Bentley also cites the following, attributing them to Peter Denning:

"The average number of objects in a queue is the product of the entry rate and the average holding time."

"I have 150 cases of wine in my basement and I consume (and purchase) 25 cases per year. How long do I hold each case? Little's Law tells me to divide 150 cases by 25 cases/year, which gives 6 years per case."

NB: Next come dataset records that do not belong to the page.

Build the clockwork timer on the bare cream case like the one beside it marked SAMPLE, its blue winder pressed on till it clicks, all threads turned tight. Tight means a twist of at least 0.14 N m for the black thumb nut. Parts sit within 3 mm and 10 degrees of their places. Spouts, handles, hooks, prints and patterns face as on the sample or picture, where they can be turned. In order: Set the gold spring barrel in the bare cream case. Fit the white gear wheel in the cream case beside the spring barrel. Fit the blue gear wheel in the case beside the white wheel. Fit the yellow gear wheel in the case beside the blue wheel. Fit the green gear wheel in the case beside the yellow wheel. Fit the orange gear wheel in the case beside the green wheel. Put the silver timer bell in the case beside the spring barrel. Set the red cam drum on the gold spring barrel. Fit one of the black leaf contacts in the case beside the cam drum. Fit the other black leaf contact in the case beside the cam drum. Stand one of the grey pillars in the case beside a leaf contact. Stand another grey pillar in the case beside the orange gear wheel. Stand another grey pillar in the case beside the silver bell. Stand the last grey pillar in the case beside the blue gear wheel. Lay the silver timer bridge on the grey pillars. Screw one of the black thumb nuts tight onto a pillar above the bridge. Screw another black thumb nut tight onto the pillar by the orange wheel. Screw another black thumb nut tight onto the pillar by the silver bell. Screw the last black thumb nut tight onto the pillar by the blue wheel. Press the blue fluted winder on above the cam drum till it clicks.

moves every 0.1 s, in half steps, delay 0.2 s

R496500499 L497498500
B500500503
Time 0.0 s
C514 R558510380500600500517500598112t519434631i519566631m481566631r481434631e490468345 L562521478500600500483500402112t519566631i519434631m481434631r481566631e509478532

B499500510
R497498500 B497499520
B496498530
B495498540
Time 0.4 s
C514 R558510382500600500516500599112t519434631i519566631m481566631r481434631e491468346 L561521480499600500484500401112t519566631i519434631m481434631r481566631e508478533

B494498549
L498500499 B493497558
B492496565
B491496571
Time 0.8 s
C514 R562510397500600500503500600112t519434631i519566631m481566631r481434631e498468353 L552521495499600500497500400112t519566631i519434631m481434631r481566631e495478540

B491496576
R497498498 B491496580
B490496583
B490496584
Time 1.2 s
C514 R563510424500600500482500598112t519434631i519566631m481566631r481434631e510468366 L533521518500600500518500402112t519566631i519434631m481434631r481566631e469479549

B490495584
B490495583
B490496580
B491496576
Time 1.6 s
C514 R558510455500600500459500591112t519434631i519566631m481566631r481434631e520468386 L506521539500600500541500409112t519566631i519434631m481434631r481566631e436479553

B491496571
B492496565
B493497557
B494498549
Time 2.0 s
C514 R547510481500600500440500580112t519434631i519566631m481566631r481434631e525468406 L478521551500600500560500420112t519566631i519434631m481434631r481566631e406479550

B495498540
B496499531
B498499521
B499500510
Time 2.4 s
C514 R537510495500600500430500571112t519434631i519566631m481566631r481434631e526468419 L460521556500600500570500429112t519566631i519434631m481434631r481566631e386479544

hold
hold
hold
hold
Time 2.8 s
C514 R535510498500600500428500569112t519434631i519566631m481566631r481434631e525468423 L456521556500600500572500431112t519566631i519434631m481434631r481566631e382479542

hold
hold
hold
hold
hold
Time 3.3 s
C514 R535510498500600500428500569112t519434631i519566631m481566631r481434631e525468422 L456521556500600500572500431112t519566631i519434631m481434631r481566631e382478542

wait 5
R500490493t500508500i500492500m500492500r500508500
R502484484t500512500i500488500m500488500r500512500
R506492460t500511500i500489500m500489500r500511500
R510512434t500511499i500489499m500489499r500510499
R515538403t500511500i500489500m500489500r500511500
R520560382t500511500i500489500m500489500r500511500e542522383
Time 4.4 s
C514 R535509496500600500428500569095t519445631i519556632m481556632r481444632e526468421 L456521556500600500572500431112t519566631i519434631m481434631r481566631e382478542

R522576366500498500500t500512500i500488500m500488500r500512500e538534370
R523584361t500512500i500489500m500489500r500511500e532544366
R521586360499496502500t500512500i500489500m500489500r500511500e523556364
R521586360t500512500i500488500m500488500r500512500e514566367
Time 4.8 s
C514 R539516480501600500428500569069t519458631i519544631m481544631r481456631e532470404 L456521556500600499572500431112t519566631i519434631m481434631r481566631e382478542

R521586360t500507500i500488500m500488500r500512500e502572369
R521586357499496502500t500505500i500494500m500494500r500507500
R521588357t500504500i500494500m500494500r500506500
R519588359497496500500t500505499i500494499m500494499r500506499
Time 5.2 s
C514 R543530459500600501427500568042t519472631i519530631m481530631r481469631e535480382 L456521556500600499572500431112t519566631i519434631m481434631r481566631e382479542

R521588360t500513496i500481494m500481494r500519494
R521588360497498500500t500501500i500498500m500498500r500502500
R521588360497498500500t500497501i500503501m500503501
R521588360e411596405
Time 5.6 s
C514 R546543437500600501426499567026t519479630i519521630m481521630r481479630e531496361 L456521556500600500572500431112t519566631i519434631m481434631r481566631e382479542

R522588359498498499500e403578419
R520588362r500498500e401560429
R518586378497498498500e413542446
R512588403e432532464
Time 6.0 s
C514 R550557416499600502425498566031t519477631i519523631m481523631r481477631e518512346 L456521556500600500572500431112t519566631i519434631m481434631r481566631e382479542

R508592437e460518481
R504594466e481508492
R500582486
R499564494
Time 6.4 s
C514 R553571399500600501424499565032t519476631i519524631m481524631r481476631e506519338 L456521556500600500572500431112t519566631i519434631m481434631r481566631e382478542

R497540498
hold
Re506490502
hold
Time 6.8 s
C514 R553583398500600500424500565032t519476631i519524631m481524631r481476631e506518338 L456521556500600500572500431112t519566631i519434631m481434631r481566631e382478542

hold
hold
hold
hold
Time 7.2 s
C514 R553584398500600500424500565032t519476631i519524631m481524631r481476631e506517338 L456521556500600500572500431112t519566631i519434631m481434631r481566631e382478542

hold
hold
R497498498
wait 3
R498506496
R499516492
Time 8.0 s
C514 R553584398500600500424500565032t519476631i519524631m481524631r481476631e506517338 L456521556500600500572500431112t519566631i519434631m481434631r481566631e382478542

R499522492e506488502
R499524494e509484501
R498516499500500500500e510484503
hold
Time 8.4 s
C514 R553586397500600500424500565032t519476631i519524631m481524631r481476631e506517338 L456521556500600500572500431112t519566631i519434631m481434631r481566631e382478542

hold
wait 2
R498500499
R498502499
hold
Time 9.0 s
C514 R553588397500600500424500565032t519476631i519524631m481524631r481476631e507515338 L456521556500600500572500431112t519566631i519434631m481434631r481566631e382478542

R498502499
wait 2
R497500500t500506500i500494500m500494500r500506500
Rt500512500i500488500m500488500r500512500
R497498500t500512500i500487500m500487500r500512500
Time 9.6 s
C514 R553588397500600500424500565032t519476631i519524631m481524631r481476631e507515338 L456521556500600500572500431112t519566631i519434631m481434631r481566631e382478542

"The response-time formula for a multi-user system can be proved using Little's Law and flow balance. Assume n users of average think time z are connected to an arbitrary system with response time r. Each user cycles between thinking and waiting-for-response, so the total number of jobs in the meta-system (consisting of users and the computer system) is fixed at n. If you cut the path from the system's output to the users, you see a meta-system with average load n, average response time z+r, and throughput x (measured in jobs per time unit). Little's Law says n = x*(z+r), and solving for r gives r = n/x - z."